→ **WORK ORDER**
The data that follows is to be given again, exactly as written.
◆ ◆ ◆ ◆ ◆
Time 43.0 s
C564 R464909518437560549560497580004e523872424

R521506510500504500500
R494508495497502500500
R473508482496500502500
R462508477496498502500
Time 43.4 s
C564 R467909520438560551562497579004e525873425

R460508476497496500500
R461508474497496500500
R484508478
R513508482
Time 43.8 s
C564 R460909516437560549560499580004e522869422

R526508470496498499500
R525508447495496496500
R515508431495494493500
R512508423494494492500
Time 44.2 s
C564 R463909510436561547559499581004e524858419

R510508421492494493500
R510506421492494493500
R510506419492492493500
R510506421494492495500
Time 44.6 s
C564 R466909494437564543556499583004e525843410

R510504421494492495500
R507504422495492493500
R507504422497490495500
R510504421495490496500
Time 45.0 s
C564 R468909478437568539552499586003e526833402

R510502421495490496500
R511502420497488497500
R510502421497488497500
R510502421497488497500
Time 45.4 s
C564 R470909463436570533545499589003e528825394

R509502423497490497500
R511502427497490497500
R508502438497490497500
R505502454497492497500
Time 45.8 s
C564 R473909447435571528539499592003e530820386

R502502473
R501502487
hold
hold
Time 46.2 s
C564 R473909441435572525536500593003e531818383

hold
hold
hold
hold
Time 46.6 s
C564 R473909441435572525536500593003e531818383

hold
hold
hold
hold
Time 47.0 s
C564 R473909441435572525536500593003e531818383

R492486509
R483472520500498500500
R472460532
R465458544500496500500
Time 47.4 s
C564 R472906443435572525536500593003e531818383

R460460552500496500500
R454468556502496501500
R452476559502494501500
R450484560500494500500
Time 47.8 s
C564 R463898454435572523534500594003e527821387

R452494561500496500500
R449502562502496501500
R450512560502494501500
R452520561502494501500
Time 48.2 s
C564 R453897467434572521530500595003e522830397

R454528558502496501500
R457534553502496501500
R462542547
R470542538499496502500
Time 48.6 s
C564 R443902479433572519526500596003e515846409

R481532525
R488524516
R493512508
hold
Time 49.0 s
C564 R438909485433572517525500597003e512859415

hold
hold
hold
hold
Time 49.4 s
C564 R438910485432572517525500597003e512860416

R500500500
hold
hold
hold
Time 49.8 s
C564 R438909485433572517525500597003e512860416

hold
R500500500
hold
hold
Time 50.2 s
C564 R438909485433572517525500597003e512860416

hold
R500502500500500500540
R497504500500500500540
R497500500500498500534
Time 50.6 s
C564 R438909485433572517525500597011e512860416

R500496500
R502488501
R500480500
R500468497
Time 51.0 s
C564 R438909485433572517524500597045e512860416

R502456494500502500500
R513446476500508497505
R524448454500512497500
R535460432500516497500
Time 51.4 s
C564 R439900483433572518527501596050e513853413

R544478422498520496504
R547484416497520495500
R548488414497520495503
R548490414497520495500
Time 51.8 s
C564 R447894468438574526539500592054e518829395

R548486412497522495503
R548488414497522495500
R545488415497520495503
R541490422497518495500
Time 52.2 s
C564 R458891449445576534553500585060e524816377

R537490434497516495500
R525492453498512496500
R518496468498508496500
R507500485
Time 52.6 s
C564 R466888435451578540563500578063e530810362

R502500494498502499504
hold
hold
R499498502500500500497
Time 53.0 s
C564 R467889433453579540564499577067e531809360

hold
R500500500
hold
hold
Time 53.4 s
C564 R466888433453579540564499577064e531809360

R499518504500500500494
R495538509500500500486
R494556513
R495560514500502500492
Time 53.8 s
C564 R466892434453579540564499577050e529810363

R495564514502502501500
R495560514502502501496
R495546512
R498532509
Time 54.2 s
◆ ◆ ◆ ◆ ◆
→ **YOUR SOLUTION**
Time 43.0 s
C564 R464909518437560549560497580004e523872424

R521506510500504500500
R494508495497502500500
R473508482496500502500
R462508477496498502500
Time 43.4 s
C564 R467909520438560551562497579004e525873425

R460508476497496500500
R461508474497496500500
R484508478
R513508482
Time 43.8 s
C564 R460909516437560549560499580004e522869422

R526508470496498499500
R525508447495496496500
R515508431495494493500
R512508423494494492500
Time 44.2 s
C564 R463909510436561547559499581004e524858419

R510508421492494493500
R510506421492494493500
R510506419492492493500
R510506421494492495500
Time 44.6 s
C564 R466909494437564543556499583004e525843410

R510504421494492495500
R507504422495492493500
R507504422497490495500
R510504421495490496500
Time 45.0 s
C564 R468909478437568539552499586003e526833402

R510502421495490496500
R511502420497488497500
R510502421497488497500
R510502421497488497500
Time 45.4 s
C564 R470909463436570533545499589003e528825394

R509502423497490497500
R511502427497490497500
R508502438497490497500
R505502454497492497500
Time 45.8 s
C564 R473909447435571528539499592003e530820386

R502502473
R501502487
hold
hold
Time 46.2 s
C564 R473909441435572525536500593003e531818383

hold
hold
hold
hold
Time 46.6 s
C564 R473909441435572525536500593003e531818383

hold
hold
hold
hold
Time 47.0 s
C564 R473909441435572525536500593003e531818383

R492486509
R483472520500498500500
R472460532
R465458544500496500500
Time 47.4 s
C564 R472906443435572525536500593003e531818383

R460460552500496500500
R454468556502496501500
R452476559502494501500
R450484560500494500500
Time 47.8 s
C564 R463898454435572523534500594003e527821387

R452494561500496500500
R449502562502496501500
R450512560502494501500
R452520561502494501500
Time 48.2 s
C564 R453897467434572521530500595003e522830397

R454528558502496501500
R457534553502496501500
R462542547
R470542538499496502500
Time 48.6 s
C564 R443902479433572519526500596003e515846409

R481532525
R488524516
R493512508
hold
Time 49.0 s
C564 R438909485433572517525500597003e512859415

hold
hold
hold
hold
Time 49.4 s
C564 R438910485432572517525500597003e512860416

R500500500
hold
hold
hold
Time 49.8 s
C564 R438909485433572517525500597003e512860416

hold
R500500500
hold
hold
Time 50.2 s
C564 R438909485433572517525500597003e512860416

hold
R500502500500500500540
R497504500500500500540
R497500500500498500534
Time 50.6 s
C564 R438909485433572517525500597011e512860416

R500496500
R502488501
R500480500
R500468497
Time 51.0 s
C564 R438909485433572517524500597045e512860416

R502456494500502500500
R513446476500508497505
R524448454500512497500
R535460432500516497500
Time 51.4 s
C564 R439900483433572518527501596050e513853413

R544478422498520496504
R547484416497520495500
R548488414497520495503
R548490414497520495500
Time 51.8 s
C564 R447894468438574526539500592054e518829395

R548486412497522495503
R548488414497522495500
R545488415497520495503
R541490422497518495500
Time 52.2 s
C564 R458891449445576534553500585060e524816377

R537490434497516495500
R525492453498512496500
R518496468498508496500
R507500485
Time 52.6 s
C564 R466888435451578540563500578063e530810362

R502500494498502499504
hold
hold
R499498502500500500497
Time 53.0 s
C564 R467889433453579540564499577067e531809360

hold
R500500500
hold
hold
Time 53.4 s
C564 R466888433453579540564499577064e531809360

R499518504500500500494
R495538509500500500486
R494556513
R495560514500502500492
Time 53.8 s
C564 R466892434453579540564499577050e529810363

R495564514502502501500
R495560514502502501496
R495546512
R498532509
Time 54.2 s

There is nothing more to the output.